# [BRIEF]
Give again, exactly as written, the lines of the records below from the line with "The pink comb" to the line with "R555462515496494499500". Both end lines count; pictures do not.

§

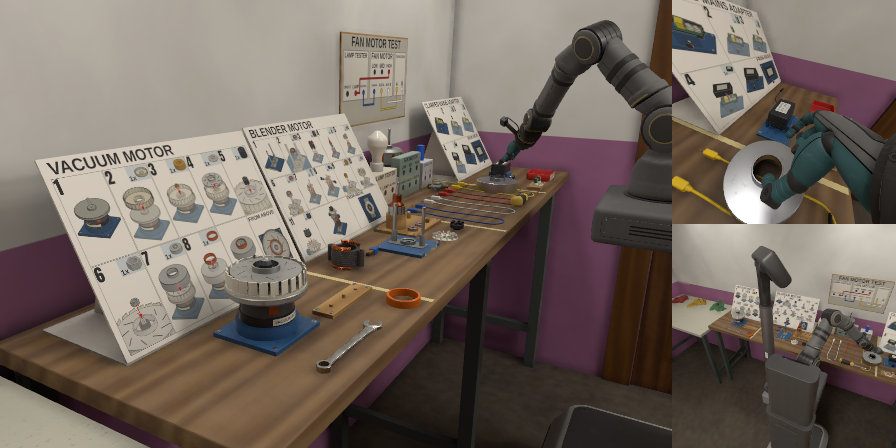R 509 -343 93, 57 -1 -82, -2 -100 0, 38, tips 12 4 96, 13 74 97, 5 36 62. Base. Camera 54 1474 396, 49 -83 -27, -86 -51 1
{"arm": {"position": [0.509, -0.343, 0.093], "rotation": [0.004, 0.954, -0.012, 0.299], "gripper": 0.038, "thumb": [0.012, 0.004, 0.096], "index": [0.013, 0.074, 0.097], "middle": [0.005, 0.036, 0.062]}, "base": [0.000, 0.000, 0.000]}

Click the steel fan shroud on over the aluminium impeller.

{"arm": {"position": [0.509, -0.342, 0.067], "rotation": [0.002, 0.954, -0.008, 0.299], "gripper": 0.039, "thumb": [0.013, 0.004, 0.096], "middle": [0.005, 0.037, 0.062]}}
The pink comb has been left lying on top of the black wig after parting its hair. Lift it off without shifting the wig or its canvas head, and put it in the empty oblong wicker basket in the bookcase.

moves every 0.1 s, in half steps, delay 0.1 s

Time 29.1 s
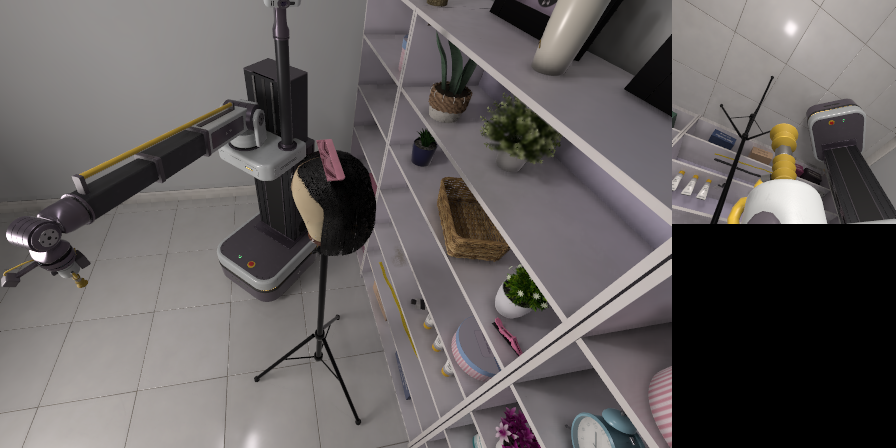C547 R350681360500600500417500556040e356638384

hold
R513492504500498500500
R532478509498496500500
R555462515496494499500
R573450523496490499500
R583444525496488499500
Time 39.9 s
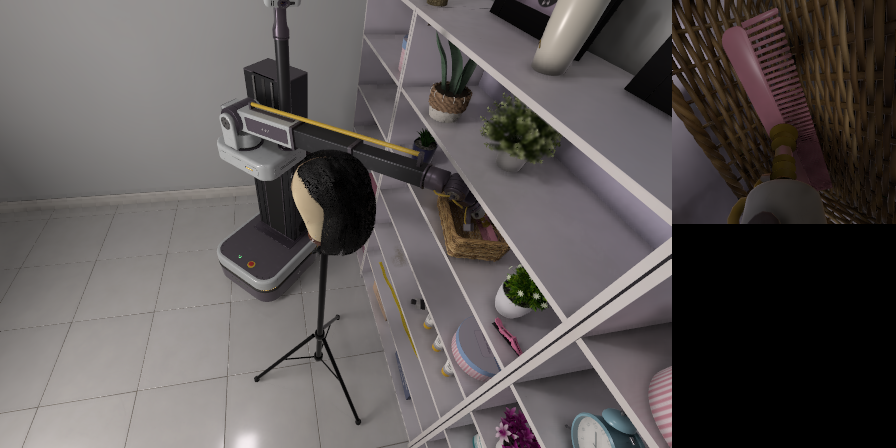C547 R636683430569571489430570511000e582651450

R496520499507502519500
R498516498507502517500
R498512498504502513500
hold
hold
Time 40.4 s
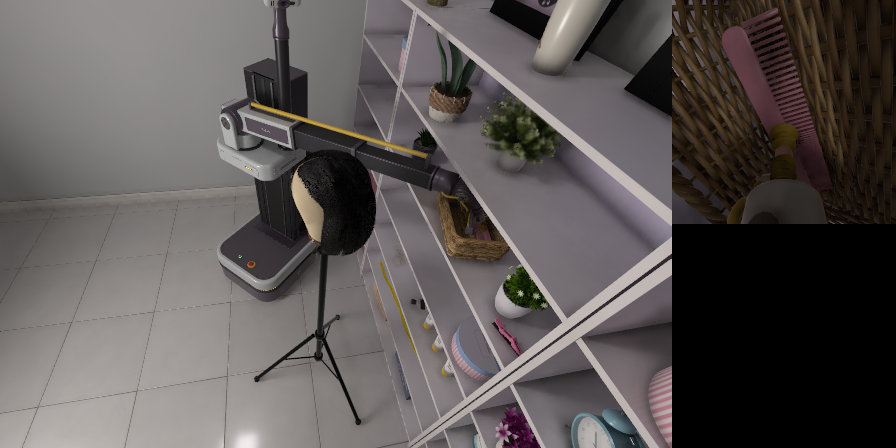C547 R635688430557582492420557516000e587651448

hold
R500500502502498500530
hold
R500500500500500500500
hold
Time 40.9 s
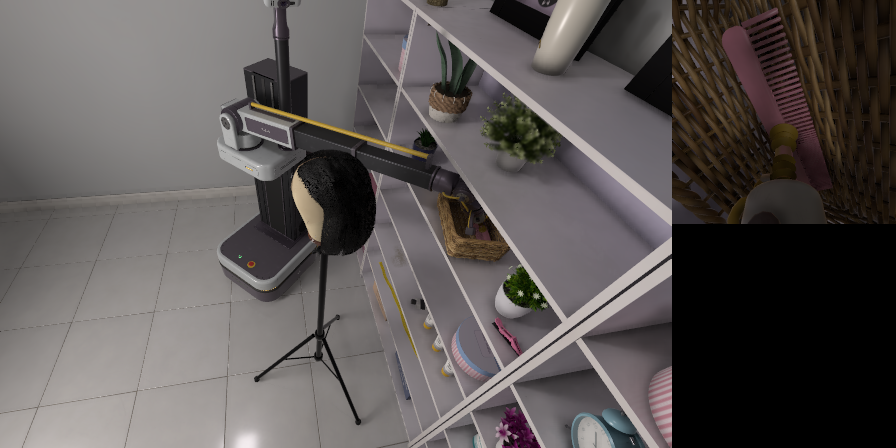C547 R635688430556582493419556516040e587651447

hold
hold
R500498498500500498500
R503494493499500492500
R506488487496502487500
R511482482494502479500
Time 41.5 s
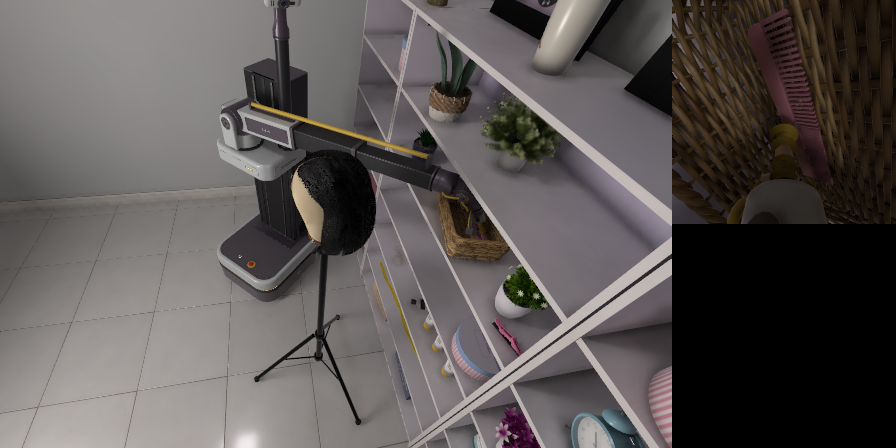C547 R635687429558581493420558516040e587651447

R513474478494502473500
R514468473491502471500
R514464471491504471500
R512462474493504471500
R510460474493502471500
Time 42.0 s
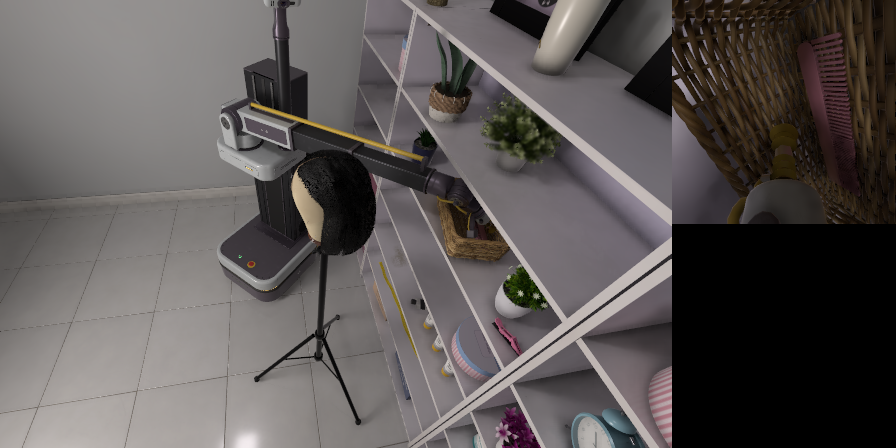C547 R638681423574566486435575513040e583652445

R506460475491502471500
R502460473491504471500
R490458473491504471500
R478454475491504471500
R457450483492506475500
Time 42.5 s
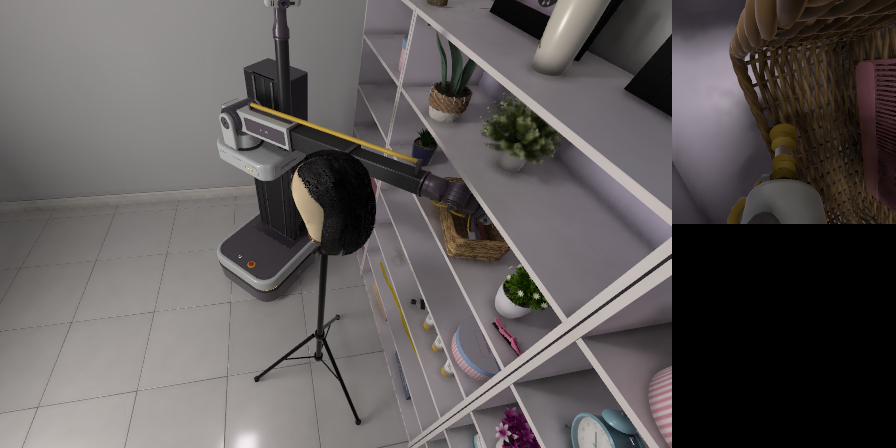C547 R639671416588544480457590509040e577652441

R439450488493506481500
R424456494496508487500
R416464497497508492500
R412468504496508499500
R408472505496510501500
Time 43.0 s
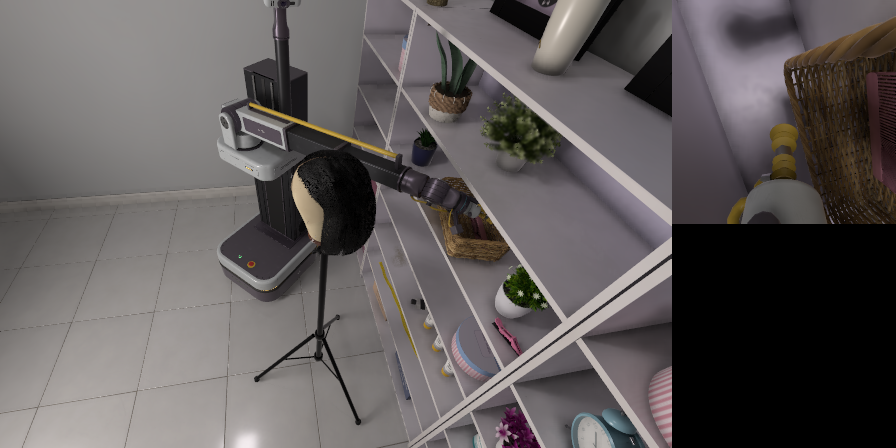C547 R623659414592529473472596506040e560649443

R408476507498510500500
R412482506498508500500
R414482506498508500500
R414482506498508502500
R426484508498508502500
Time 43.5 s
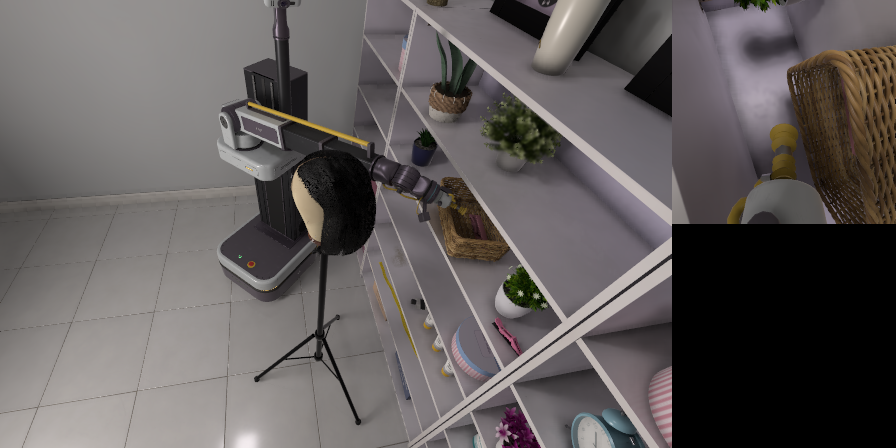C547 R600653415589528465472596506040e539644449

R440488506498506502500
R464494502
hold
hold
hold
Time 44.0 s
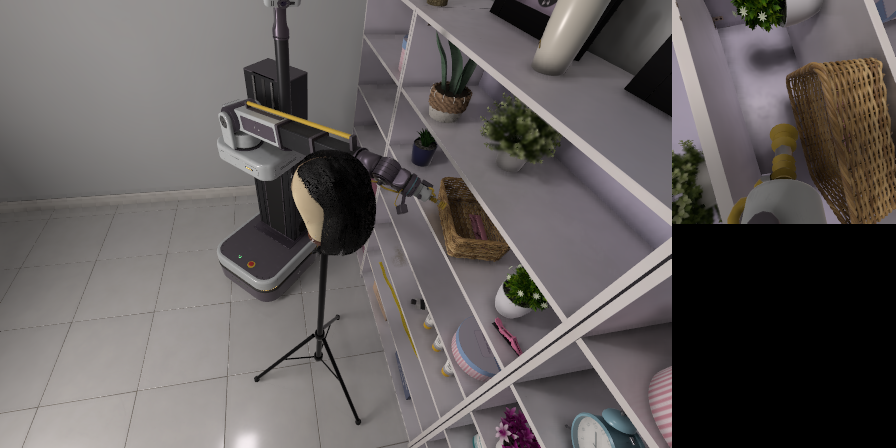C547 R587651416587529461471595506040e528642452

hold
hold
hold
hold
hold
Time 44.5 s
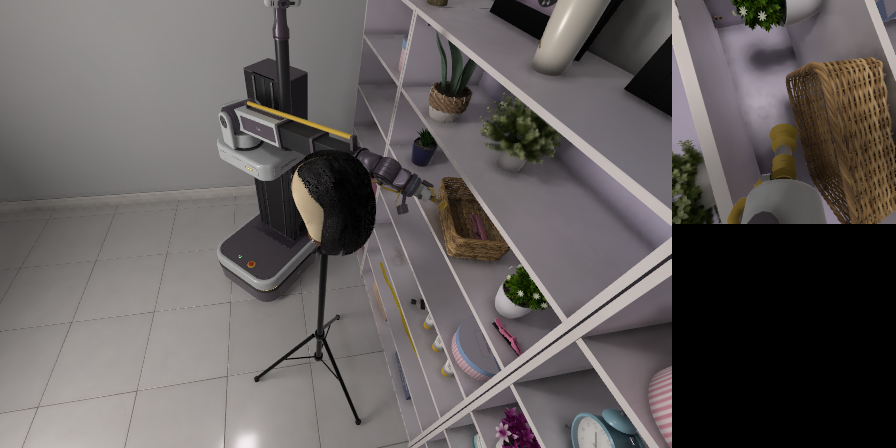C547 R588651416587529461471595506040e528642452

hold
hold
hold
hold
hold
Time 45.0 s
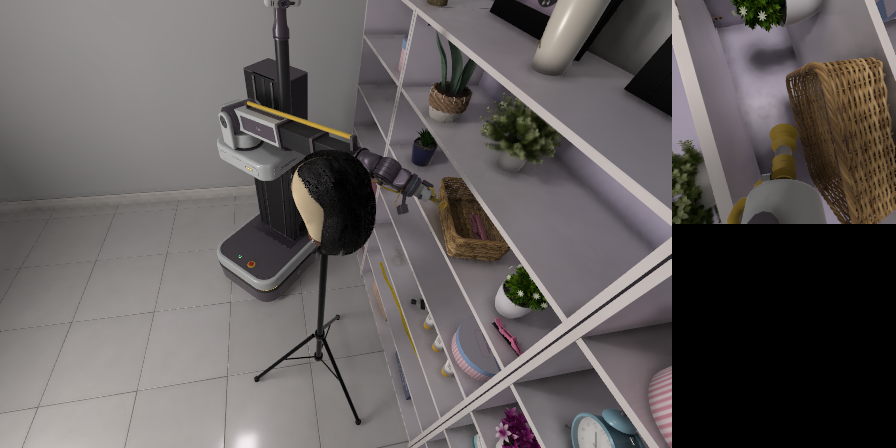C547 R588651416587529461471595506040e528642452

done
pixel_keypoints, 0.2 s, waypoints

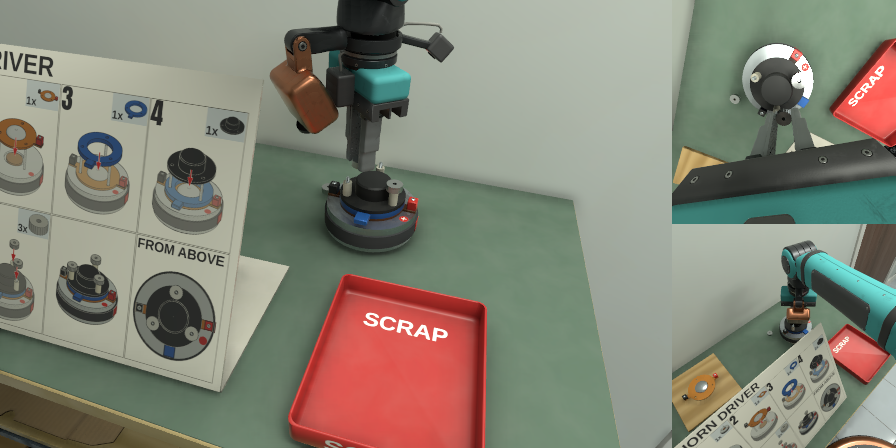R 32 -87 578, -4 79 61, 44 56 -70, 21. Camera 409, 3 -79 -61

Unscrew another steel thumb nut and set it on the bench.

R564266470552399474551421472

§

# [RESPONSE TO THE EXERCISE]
The pink comb has been left lying on top of the black wig after parting its hair. Lift it off without shifting the wig or its canvas head, and put it in the empty oblong wicker basket in the bookcase.

moves every 0.1 s, in half steps, delay 0.1 s

Time 29.1 s
C547 R350681360500600500417500556040e356638384

hold
R513492504500498500500
R532478509498496500500
R555462515496494499500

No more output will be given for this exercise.